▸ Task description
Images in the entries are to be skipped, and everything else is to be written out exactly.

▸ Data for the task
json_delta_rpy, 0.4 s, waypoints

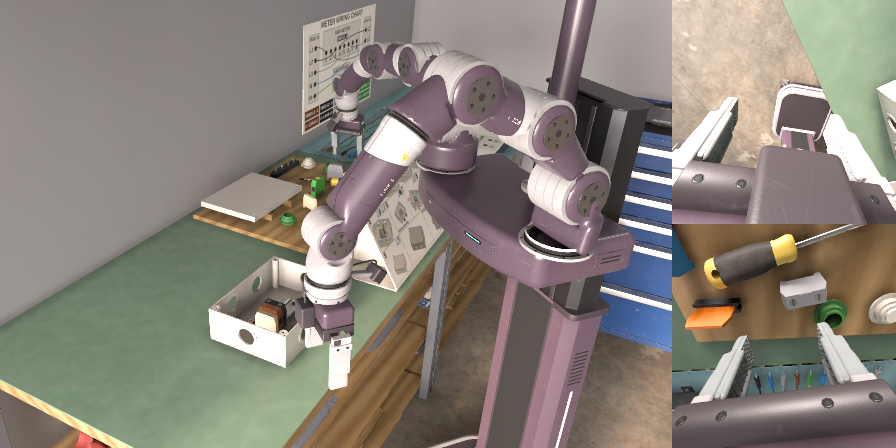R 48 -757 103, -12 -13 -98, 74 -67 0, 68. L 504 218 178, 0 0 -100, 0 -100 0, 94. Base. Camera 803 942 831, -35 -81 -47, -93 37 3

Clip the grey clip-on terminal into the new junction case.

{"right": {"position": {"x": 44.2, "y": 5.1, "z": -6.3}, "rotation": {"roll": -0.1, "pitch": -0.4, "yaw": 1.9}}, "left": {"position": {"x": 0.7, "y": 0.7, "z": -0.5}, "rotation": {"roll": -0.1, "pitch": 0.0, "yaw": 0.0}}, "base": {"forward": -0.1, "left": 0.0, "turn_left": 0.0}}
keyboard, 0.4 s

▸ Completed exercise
json_delta_rpy, 0.4 s, waypoints

R 48 -757 103, -12 -13 -98, 74 -67 0, 68. L 504 218 178, 0 0 -100, 0 -100 0, 94. Base. Camera 803 942 831, -35 -81 -47, -93 37 3

Clip the grey clip-on terminal into the new junction case.

{"right": {"position": {"x": 44.2, "y": 5.1, "z": -6.3}, "rotation": {"roll": -0.1, "pitch": -0.4, "yaw": 1.9}}, "left": {"position": {"x": 0.7, "y": 0.7, "z": -0.5}, "rotation": {"roll": -0.1, "pitch": 0.0, "yaw": 0.0}}, "base": {"forward": -0.1, "left": 0.0, "turn_left": 0.0}}
keyboard, 0.4 s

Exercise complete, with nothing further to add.